Boolean algebras

In mathematics, our understanding often progresses from more or less concrete examples to abstract concepts, from particular cases to the general one, from something we can understand using our everyday intuition and experience to something whose understanding requires rigorous assumptions and meticulous proofs. Thus, for example, our intuitive notion of change is captured in the definition of the derivative, which itself is a particular example of a linear operator. Similarly, we can immediately see that a square is ‘more symmetric’ than a parallelogram; it is then the task of mathematics to make this precise. One of the powers of abstraction lies in its generality, once a problem is solved on an abstract level, we are immediately freed from solving many individual problems. Perhaps more importantly for mathematics, abstraction simplifies many concepts by removing the irrelevant details, thus allowing us to see the essence of the concept. This movement from the concrete to the abstract will be the guiding principle in this blog post, as I will attempt to motivate Boolean algebras.

In the previous posts, we have discussed what is meant by classical first-order logic and how linear spaces can be used to break the distributivity law, demonstrating that ‘the logic of linear spaces’ does not form a classical logic. The linear spaces were in turn motivated by the fact that they form the state space for quantum mechanics. This time we will take a step back in some sense, we will ignore the fact that first-order logic has quantifiers, and consider only the logical propositions formed using ‘and’, ‘or’ and ‘not’1, we will call it propositional logic.

Although the distributive law does not hold for linear spaces, it looks like whatever ‘the logic of linear spaces’ is, it is not too far from the propositional logic; for example, it still makes sense to ask whether something is not in a given linear space, or whether something is in a linear space A or in a linear space B. This is a typical example of a more general concept lurking behind the corner, we have two very similar things, which disagree in one or two properties, the task is to find what exactly are the similarities of the two.

We begin by defining a bounded lattice, if this feels too boring or too technical, just skip the axioms! Although I have used the symbols \neg, \land and \lor before, for now let’s forget they had any meaning, the only properties they have are the ones derivable from the axioms we are about to introduce. Let L be some set, we will denote the elements of the set by small letters x, y, z, .... Let \land and \lor be some operations on L, that is, for any elements x and y in L both x \land y and x \lor y are again elements of L. We say that such set is a lattice if the following axioms hold.

(1)  x \lor x = x,    x \land x = x

(2)  x \lor y = y \lor x,    x \land y = y \land x

(3)  x \lor (y \lor z) = (x \lor y) \lor z,    x \land (y \land z) = (x \land y) \land z

(4)  (x \lor y) \land y = y,    (x \land y) \lor y = y

In short, the axioms are saying that the operations \land and \lor must be (1) redundant when the input on both sides is the same; (2) symmetric; and (3) associative (i.e. the order of the operations doesn’t matter). The axiom (4) is called absorption. A lattice L is said to be bounded if there are elements 0 and 1 in L so that for any element x in L the following holds.
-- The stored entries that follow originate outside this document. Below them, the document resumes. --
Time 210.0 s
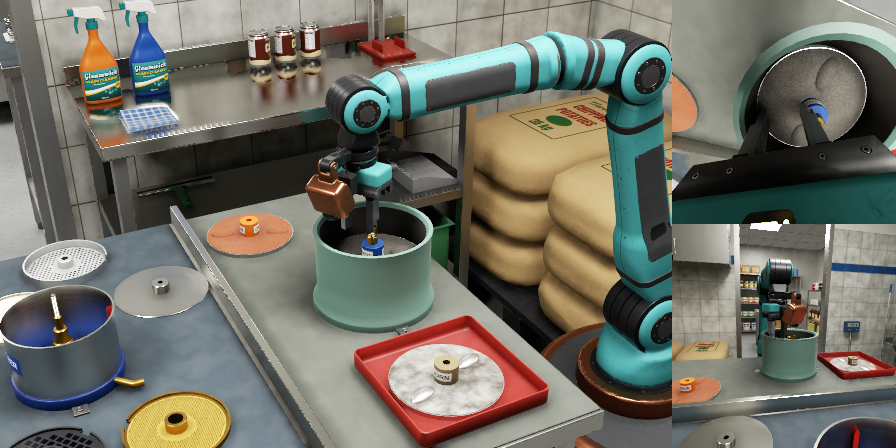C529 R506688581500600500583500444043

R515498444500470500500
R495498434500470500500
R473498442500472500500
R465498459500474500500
(5)  x \lor 0 = x,    x \land 1 = x

Note that from (4) and (5) it follows that x \land 0 = 0 and x \lor 1 = 1. In this case 0 is called the bottom element of L and 1 the top element of L, the reason for this terminology will become clear via examples. We now observe that both propositional logic and linear spaces satisfy the axioms (1)-(5).2 For propositional logic, the set L is just the set of all logical propositions, \land the logical ‘and’, \lor the ‘or’, 0 = false is any sentence which is always false and 1 = true any sentence which is always true.

For the logic of linear spaces, L is a linear space, continuing the example of the previous post, we can take this to be a plane. Recall that \land is defined as the intersection of two spaces (which are mostly lines in our examples), and \lor is ‘the smallest linear space containing the two spaces’ (entire plane in the case of two distinct lines). In this case 0 = \textrm{the zero vector space}, that is the origin, and 1 = L, that is the entire plane, so 0 is the smallest space you can get and correspondingly 1 is the largest one.
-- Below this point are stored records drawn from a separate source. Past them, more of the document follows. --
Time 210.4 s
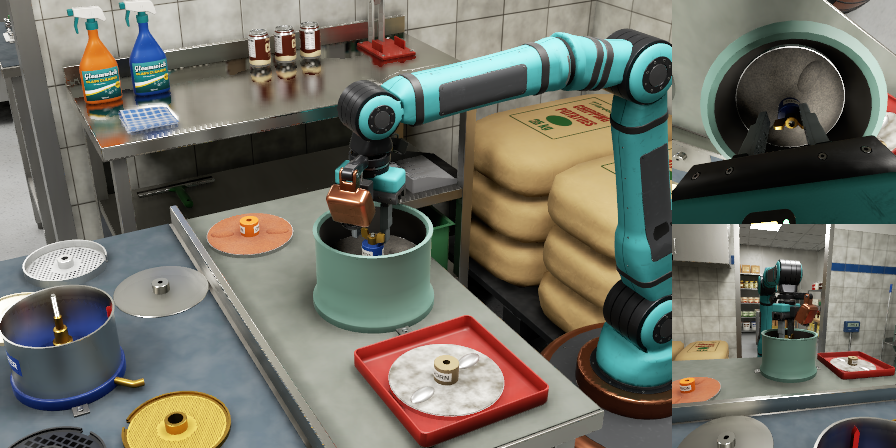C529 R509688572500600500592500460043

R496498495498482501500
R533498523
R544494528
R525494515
We have thus succeeded in the task of finding what is common for propositional logic and linear spaces, namely, they are both bounded lattices. What we should be asking next is whether the similarities end here. It turns out the answer is no, there is indeed one more axiom satisfied by both. However, before we go on with comparing propositional logic with linear spaces, it is useful to introduce the notion of a Boolean algebra. A bounded lattice L is called a Boolean algebra if it has an operation \neg and the following two axioms hold (I promise these are the last axioms to be introduced in this post).

(6)  x \land (y \lor z) = (x \land y) \lor (x \land z),    x \lor (y \land z) = (x \lor y) \land (x \lor z)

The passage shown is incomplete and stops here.